Anthropic shipped the headline model, the developer surface (Claude Code GA), the API surface (4 new capabilities), the safety threshold (ASL-3) and the conference. OpenAI + G42 + Oracle + NVIDIA + SoftBank + Cisco shipped Stargate UAE.

Open-source pulse

The MCP connector for Anthropic’s API + Microsoft’s native MCP integration into Windows 11 from Build (same week) mark a coordinated step in standardizing agent-tool plumbing around MCP. Meta pushed updates to Llama 4 weights on Hugging Face following the Llama for Startups program launched May 21.

Money, infra & hardware

Stargate UAE is the largest concrete commitment to international Stargate to date. Wall Street previews flagged NVIDIA’s Q1 FY26 print scheduled for May 28 — would later show $44.1B revenue (+69% YoY) with a $4.5B H20 inventory charge.

Quiet corners

Google I/O 2025 content opened broadly on demand.

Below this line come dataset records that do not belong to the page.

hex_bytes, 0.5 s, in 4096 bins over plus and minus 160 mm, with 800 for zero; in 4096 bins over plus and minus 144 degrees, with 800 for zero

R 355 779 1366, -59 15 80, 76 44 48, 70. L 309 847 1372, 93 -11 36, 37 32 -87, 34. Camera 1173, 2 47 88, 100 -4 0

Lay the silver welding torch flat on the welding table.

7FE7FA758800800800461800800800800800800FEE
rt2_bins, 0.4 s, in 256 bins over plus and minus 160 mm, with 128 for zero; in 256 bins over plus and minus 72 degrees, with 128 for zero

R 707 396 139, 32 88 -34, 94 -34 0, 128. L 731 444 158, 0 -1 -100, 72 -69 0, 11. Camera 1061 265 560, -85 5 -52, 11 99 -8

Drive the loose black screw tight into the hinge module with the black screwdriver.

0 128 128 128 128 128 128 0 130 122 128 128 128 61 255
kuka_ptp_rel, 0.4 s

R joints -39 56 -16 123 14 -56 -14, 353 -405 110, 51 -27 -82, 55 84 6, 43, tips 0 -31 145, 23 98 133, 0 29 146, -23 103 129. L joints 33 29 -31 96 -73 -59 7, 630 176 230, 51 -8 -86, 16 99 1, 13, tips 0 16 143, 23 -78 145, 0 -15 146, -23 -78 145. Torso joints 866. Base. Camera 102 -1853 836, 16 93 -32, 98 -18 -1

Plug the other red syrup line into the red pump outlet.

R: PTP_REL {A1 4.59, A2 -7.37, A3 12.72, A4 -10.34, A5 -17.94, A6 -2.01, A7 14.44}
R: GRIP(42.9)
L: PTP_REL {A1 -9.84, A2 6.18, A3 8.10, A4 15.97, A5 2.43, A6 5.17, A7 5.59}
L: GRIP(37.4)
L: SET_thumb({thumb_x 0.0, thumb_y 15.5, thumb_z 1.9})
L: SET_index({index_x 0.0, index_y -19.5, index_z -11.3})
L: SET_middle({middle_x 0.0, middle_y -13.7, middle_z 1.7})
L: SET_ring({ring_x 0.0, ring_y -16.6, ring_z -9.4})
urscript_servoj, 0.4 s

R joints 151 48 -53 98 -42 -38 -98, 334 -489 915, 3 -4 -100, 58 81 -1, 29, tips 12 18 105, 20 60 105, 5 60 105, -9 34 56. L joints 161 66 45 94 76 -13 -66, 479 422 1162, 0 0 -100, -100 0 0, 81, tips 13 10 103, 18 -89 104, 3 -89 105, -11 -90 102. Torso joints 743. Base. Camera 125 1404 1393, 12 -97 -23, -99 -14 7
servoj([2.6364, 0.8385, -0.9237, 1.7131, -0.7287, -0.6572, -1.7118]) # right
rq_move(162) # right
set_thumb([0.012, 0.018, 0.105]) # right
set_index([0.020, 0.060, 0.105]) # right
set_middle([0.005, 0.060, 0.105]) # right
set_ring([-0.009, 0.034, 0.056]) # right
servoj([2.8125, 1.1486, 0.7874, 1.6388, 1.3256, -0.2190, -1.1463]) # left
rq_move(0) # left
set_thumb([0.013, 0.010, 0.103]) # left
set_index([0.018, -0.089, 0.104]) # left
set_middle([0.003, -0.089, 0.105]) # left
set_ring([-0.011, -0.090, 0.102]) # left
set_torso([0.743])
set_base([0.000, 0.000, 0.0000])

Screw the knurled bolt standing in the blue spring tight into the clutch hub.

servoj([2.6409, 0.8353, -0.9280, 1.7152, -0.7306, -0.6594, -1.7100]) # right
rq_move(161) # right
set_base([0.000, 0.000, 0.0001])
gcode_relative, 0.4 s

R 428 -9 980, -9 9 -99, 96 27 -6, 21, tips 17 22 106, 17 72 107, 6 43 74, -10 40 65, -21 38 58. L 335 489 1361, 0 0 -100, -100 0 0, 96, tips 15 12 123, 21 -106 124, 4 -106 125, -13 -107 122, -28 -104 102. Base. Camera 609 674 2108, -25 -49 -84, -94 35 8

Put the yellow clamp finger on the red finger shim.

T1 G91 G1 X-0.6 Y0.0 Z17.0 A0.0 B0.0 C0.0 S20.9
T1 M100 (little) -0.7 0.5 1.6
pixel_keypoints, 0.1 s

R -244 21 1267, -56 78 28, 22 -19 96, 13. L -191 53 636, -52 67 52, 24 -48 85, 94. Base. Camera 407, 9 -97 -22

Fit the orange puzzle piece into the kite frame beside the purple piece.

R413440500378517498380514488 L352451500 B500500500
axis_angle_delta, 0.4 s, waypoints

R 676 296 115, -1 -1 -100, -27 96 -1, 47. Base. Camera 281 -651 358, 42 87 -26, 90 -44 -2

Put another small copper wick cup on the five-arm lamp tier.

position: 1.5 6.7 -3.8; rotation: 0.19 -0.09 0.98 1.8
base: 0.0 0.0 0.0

Microsoft Build 2025 ran concurrent (May 19-22) with GitHub Copilot upgraded to an autonomous coding agent and MCP integrated natively into Windows 11.

By the numbers

  • 72.5% / 72.7% / 43.2% — Opus 4 / Sonnet 4 SWE-Bench Verified / Opus 4 Terminal-bench
  • $15 / $75 / $3 / $15 per M tokens — Opus 4 in/out, Sonnet 4 in/out
  • ~7 hours — Opus 4 autonomous Rakuten refactor
  • 4 — new Anthropic API capabilities (code exec, MCP connector, Files API, 1h prompt cache)
  • 1 GW / 200 MW / 2026 — Stargate UAE cluster / first slice / online target
  • 500,000 / ~$15B / 2.5M — annual NVIDIA chip allocation / value / planned ultimate B200-class GPUs at site
  • Most-mentioned company: Anthropic

Compiled by AI Feed’s editor from verified web sources for 22 May 2025.